NASA's Carbon Dioxide Monitoring Satellite Crashes

A NASA’s satellite, which cost $280 million crashed into the ocean near Antarctica yesterday after a launch failure, delivering a blow to the agency's attempts to understand global warming. The Orbiting Carbon Observatory (OCO) satellite was designed to map carbon dioxide on Earth providing a major step forward for scientists attempting to understand climate change. The fault appears to have occurred several minutes into the flight when the protective shield that allows spacecraft to travel through the Earth’s atmosphere is supposed to be jettisoned. Instead the heavy cladding, including a nose cone, remained attached, slowing the Taurus XL rocket down. The rocket therefore failed to carry its multi-million dollar cargo to the intended 438 miles above the Earth.
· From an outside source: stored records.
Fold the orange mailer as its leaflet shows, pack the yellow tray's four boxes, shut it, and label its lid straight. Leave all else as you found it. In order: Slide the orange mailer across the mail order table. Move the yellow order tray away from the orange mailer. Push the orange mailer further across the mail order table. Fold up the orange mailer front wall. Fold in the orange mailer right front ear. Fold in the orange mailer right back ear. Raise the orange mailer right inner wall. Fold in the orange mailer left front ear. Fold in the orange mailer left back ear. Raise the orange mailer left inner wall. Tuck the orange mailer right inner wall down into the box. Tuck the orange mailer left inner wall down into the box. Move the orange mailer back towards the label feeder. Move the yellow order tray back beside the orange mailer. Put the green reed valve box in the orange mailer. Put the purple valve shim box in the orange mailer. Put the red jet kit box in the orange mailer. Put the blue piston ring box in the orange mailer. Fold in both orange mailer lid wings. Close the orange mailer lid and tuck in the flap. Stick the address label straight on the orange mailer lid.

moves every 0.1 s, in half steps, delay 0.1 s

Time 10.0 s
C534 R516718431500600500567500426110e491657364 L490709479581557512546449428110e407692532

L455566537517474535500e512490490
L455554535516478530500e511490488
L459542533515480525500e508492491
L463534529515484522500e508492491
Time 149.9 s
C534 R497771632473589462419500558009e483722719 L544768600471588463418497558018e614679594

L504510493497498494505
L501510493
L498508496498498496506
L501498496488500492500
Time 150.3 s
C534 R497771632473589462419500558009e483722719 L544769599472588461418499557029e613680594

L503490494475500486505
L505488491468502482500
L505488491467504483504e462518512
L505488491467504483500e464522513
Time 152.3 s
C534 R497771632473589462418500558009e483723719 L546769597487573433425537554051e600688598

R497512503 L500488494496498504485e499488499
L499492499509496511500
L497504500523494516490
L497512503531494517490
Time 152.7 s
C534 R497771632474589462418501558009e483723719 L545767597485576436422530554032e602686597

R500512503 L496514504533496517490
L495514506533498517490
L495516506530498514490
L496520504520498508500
The OCO was supposed to capture eight million carbon dioxide measurements every 16 days, a dramatic increase in the current data available from a small network of instruments on the ground, on tall towers and in aircraft. Up to 30 per cent of the carbon dioxide produced by humans “disappears” each year, absorbed by processes which scientists still do not understand. NASA had hoped the spacecraft would have shed light on the natural processes which take place in forests and oceans, absorbing the carbon dioxide produced by humans. Scientists cannot currently explain why the amount varies dramatically from year to year.